This repo provides the service code for llmsherpa API to connect. This repo contains custom RAG (retrieval augmented generation) friendly parsers for the following file formats:
The PDF parser is a rule based parser which uses text co-ordinates (boundary box), graphics and font data from nlmatics modified version of tika found here https://github.com/nlmatics/nlm-tika. The PDF parser works off text layer and also offers a OCR option (apply_ocr) to automatically use OCR if there are scanned pages in your PDFs. The OCR feature is based off a nlmatics modified version of tika which uses tesseract underneath. Check out the notebook pdf_visual_ingestor_step_by_step to experiment directly with the PDF parser.
The PDF Parser offers the following features:
A special HTML parser that creates layout aware blocks to make RAG performance better with higher quality chunks.
A special text parser which tries to figure out lists, tables, headers etc. purely by looking at the text and no visual, font or bbox information.

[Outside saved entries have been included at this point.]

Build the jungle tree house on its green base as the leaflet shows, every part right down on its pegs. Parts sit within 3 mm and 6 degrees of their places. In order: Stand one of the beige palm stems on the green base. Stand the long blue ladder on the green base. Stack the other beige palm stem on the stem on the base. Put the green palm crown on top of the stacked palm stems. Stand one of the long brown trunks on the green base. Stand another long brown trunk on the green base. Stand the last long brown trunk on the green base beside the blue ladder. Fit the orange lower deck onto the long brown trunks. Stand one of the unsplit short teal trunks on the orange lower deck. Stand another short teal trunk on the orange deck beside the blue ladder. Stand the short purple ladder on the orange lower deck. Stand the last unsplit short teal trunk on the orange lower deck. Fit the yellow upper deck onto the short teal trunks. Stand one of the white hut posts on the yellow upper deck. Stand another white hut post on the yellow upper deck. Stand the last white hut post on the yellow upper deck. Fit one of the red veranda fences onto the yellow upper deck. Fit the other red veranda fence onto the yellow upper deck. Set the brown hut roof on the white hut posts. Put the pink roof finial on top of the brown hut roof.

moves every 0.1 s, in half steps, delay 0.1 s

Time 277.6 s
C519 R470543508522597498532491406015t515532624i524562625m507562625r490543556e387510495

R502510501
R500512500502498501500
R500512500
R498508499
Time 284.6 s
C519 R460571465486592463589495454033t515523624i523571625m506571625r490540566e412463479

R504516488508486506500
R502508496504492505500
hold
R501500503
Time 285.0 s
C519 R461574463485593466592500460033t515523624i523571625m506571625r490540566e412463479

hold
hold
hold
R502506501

There are two ways to process these types of documents
java -jar <path_to_nlm_ingestor>/jars/tika-server-standard-nlm-modified-2.9.2_v2.jar
!pip install nlm-ingestor
python -m nlm_ingestor.ingestion_daemon
A docker image is available via public github container registry.
Pull the docker image
docker pull ghcr.io/nlmatics/nlm-ingestor:latest
Run the docker image mapping the port 5001 to port of your choice.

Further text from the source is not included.